The program was founded in 2012 by Agrawal, a professor at Rotman and co-founder of Next Canada, to redirect early-stage capital away from Silicon Valley to other tech hubs.

The program has attracted interest from big-name venture capital firms including Bloomberg Beta, iNovia and Khosla Ventures.

“We take seed-stage companies, specifically for the chance for them to get rich advice and judgement prior to raising a round and increasing their probability of success,” Sennik told The Logic before the last cohort launched in September 2018.

In some cases, mentors end up becoming investors and MBA students join the companies as early-stage employees. Alumni include Waterloo-based North (formerly Thalmic Labs), San Francisco-based Atomwise, Toronto-based Deep Genomics, Montreal-based Automat, Palo Alto-based Kyndi and Paris-based Heuritech. All told, graduates of the program have created over $3.1 billion in equity value, according to CDL.

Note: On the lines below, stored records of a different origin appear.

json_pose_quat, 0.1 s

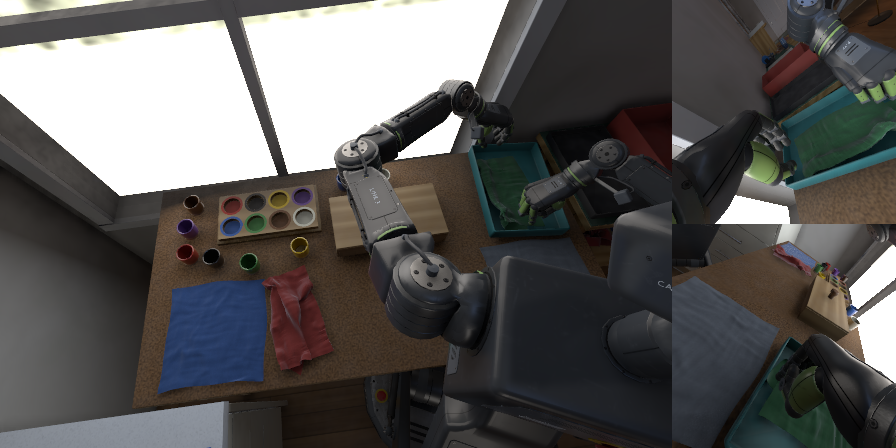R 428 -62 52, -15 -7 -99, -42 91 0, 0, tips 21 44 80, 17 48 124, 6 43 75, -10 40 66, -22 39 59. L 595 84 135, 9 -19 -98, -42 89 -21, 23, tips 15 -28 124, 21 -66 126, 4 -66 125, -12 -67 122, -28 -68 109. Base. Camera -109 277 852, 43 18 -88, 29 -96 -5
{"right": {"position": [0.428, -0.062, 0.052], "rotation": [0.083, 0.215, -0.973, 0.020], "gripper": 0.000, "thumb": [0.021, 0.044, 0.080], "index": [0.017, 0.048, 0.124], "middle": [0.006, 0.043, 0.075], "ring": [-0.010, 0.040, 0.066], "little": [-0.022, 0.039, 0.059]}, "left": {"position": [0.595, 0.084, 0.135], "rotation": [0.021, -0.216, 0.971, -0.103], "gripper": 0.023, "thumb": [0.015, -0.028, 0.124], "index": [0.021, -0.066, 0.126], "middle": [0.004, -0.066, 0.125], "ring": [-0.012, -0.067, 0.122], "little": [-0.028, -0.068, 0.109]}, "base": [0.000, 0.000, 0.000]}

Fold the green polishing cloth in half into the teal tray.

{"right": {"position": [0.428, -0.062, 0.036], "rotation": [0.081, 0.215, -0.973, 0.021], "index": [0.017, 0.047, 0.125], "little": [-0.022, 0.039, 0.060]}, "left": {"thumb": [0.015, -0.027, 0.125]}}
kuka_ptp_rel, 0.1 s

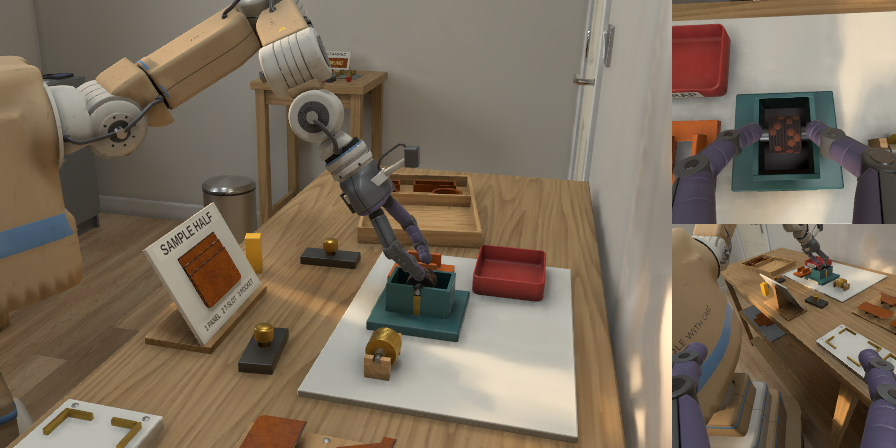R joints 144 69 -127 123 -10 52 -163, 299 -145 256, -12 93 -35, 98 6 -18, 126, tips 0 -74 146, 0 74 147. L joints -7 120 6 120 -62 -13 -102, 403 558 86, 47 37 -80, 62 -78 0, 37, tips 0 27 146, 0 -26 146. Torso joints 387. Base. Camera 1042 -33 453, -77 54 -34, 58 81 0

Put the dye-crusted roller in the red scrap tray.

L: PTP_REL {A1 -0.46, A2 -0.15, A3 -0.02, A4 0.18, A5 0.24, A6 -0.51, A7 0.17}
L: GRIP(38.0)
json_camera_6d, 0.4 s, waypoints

The cohorts are spread over five Canadian sites—Toronto, Vancouver, Calgary, Montreal and Halifax—and the one in New York City. Each site has one or more streams focused on either deep tech, artificial intelligence, blockchain-AI, cities, energy, health, quantum machine learning or space tech. Oxford’s stream will also have a specific focus, which is yet to be decided.

The non-profit program runs on donations and grants. Major Canadian banks have made donations, including $2.5 million from TD and a combined $4 million from BMO and RBC towards CDL’s Montreal outpost. More recently, CDL was awarded $25 million from the federal government’s Strategic Innovation Fund to create 125 jobs and, in November 2018, it announced a partnership with the Canada Pension Plan Investment Board.